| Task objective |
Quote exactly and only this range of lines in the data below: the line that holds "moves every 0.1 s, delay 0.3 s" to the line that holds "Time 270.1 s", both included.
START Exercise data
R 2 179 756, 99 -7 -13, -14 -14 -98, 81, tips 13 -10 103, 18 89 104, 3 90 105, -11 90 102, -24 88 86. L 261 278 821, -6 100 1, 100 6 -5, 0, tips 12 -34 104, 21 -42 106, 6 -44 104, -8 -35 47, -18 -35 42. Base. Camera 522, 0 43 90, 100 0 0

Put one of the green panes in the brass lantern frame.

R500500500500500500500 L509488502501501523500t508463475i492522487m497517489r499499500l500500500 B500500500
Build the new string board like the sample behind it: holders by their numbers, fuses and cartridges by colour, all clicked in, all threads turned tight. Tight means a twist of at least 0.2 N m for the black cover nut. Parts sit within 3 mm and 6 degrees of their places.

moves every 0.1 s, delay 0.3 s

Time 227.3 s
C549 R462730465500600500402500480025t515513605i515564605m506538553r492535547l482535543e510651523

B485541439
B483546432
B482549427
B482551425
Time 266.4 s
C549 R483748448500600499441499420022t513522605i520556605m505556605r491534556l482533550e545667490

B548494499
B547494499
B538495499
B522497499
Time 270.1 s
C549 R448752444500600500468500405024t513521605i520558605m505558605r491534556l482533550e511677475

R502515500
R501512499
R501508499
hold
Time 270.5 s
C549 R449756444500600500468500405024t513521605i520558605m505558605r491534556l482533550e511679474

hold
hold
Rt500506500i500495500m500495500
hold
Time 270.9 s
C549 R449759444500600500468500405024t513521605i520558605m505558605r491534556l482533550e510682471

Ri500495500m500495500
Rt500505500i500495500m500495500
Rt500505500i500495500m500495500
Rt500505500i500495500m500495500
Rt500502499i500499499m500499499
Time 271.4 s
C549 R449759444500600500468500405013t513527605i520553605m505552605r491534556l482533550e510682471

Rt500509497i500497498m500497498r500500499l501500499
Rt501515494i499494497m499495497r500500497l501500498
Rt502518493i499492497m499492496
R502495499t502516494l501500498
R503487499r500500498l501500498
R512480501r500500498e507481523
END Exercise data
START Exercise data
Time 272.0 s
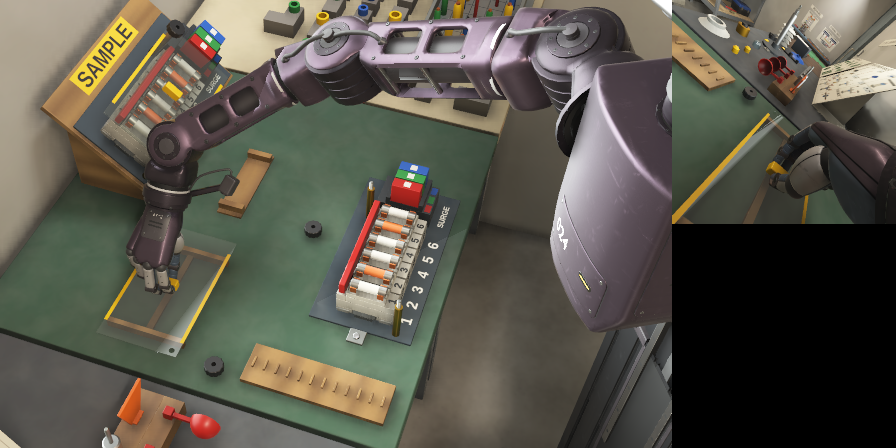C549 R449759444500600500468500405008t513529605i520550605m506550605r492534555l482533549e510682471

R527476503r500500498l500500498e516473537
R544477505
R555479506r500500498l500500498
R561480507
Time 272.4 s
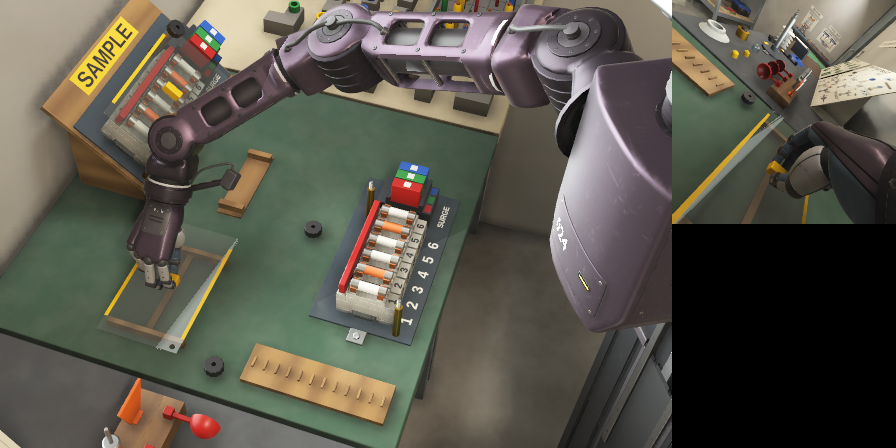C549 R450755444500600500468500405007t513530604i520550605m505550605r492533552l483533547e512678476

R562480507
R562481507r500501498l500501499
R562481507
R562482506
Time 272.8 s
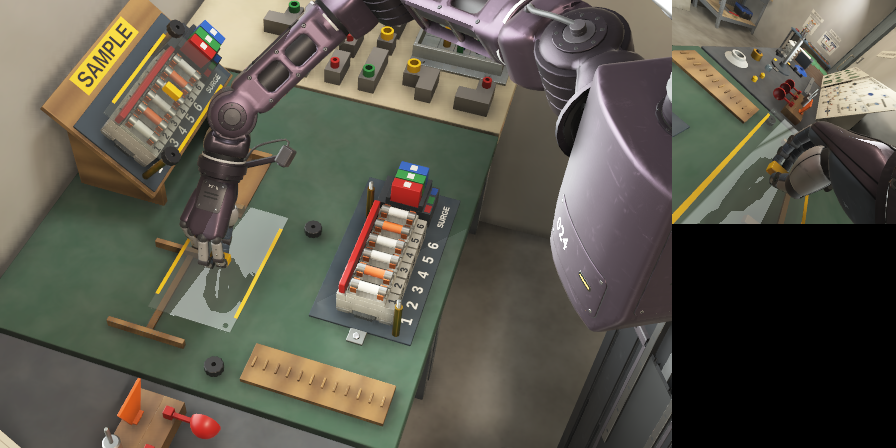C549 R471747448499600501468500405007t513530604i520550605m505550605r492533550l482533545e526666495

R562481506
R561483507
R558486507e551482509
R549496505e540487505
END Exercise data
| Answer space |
moves every 0.1 s, delay 0.3 s

Time 227.3 s
C549 R462730465500600500402500480025t515513605i515564605m506538553r492535547l482535543e510651523

B485541439
B483546432
B482549427
B482551425
Time 266.4 s
C549 R483748448500600499441499420022t513522605i520556605m505556605r491534556l482533550e545667490

B548494499
B547494499
B538495499
B522497499
Time 270.1 s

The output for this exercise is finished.